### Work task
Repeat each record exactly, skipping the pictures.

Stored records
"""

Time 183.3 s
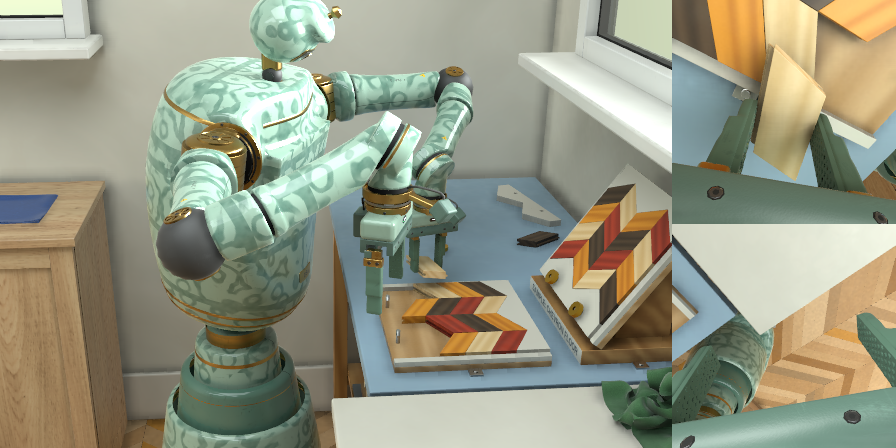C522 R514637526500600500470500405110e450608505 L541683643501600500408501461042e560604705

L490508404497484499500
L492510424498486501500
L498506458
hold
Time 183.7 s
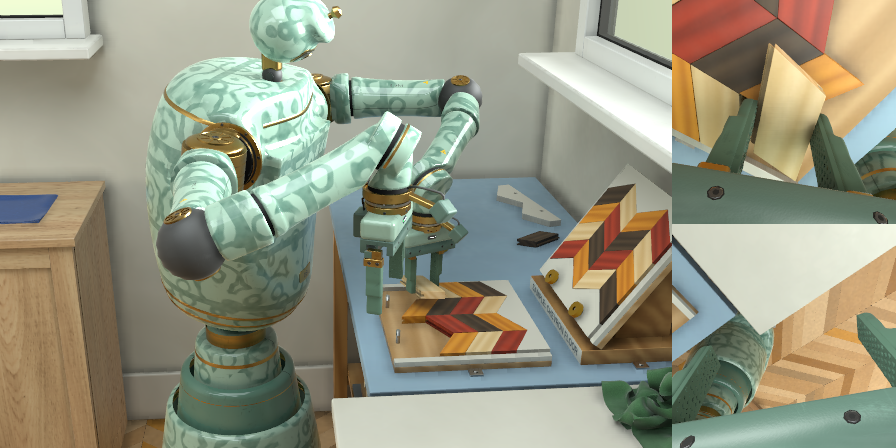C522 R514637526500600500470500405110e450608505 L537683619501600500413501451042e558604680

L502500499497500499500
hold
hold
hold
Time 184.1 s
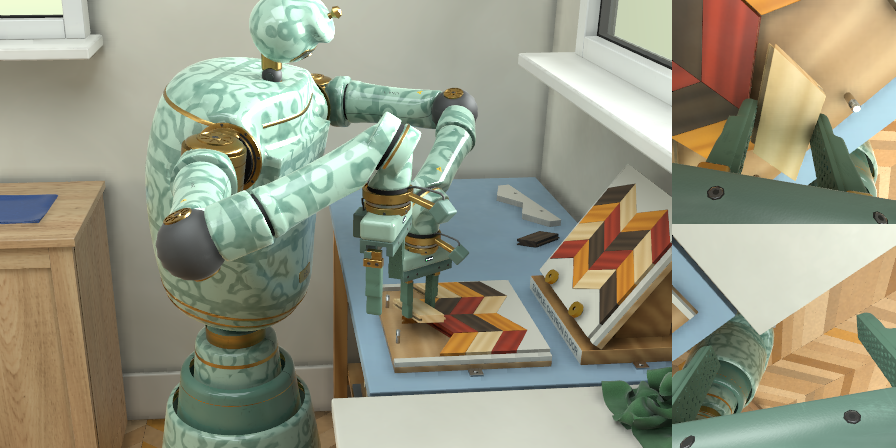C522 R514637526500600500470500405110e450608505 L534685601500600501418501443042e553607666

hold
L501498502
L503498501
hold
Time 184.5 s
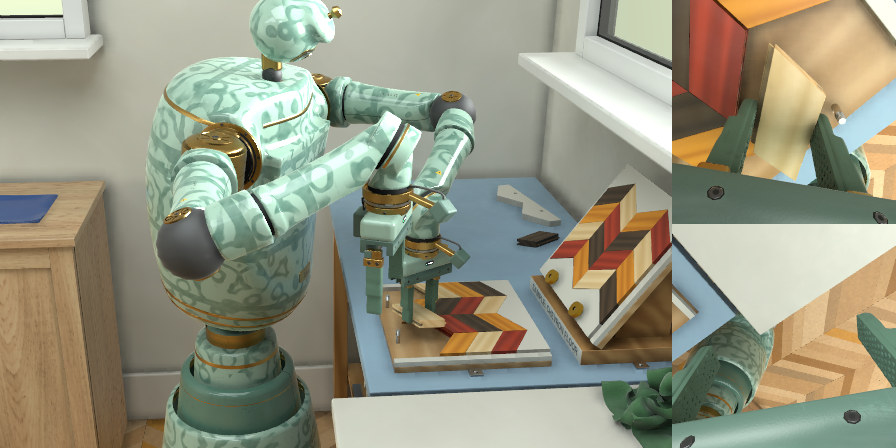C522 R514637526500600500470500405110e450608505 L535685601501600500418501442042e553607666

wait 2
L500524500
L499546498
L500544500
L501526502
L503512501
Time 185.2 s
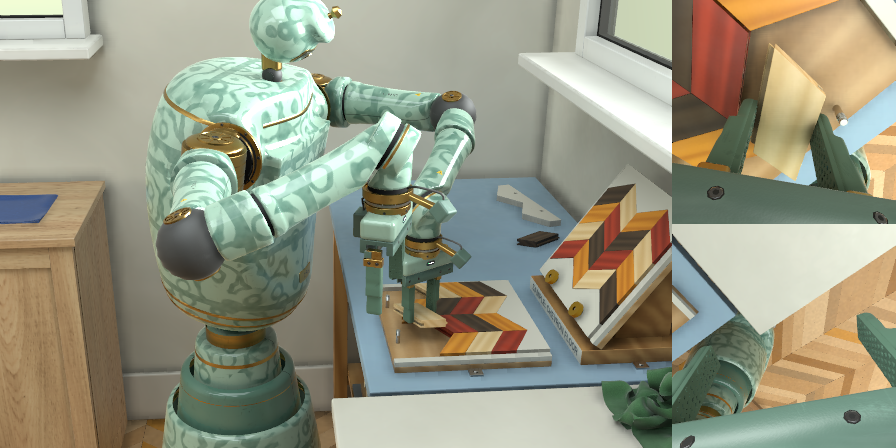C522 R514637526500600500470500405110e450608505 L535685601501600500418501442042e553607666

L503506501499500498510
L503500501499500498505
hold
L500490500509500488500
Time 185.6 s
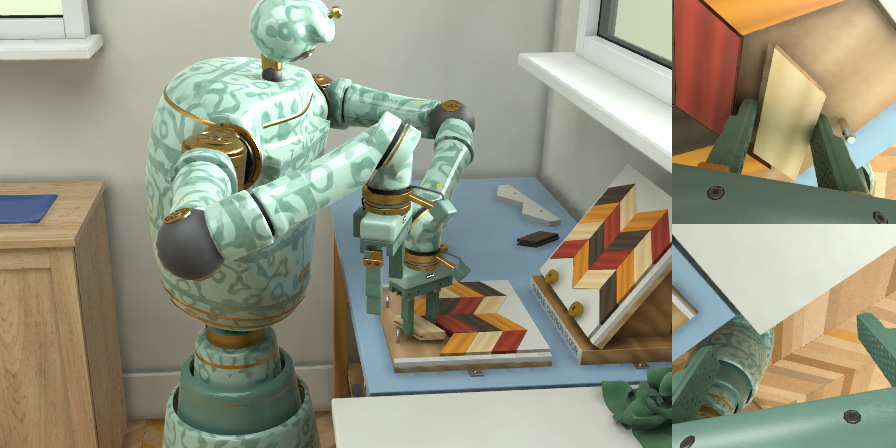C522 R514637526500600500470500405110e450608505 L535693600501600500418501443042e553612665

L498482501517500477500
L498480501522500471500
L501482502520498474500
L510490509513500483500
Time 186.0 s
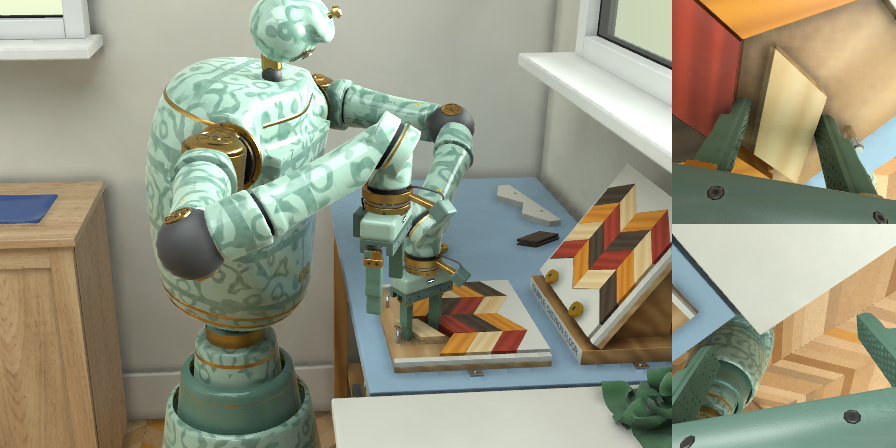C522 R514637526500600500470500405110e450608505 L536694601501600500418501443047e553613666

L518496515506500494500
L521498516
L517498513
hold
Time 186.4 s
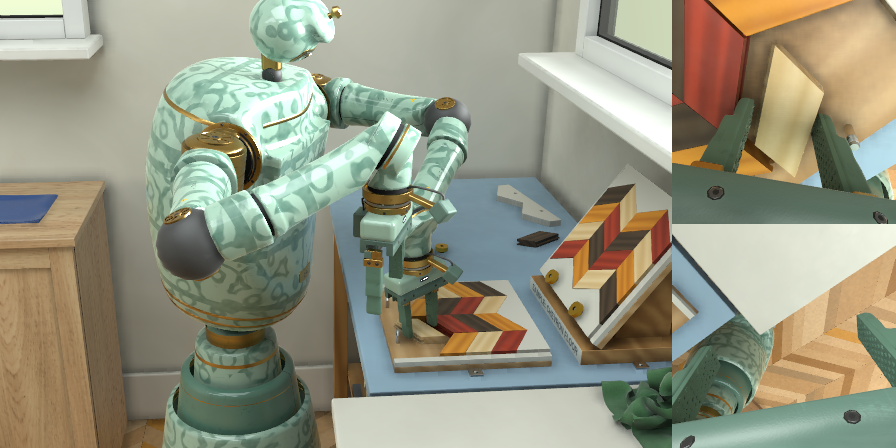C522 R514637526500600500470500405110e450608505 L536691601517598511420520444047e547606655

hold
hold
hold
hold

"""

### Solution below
Time 183.3 s
C522 R514637526500600500470500405110e450608505 L541683643501600500408501461042e560604705

L490508404497484499500
L492510424498486501500
L498506458
hold
Time 183.7 s
C522 R514637526500600500470500405110e450608505 L537683619501600500413501451042e558604680

L502500499497500499500
hold
hold
hold
Time 184.1 s
C522 R514637526500600500470500405110e450608505 L534685601500600501418501443042e553607666

hold
L501498502
L503498501
hold
Time 184.5 s
C522 R514637526500600500470500405110e450608505 L535685601501600500418501442042e553607666

wait 2
L500524500
L499546498
L500544500
L501526502
L503512501
Time 185.2 s
C522 R514637526500600500470500405110e450608505 L535685601501600500418501442042e553607666

L503506501499500498510
L503500501499500498505
hold
L500490500509500488500
Time 185.6 s
C522 R514637526500600500470500405110e450608505 L535693600501600500418501443042e553612665

L498482501517500477500
L498480501522500471500
L501482502520498474500
L510490509513500483500
Time 186.0 s
C522 R514637526500600500470500405110e450608505 L536694601501600500418501443047e553613666

L518496515506500494500
L521498516
L517498513
hold
Time 186.4 s
C522 R514637526500600500470500405110e450608505 L536691601517598511420520444047e547606655

hold
hold
hold
hold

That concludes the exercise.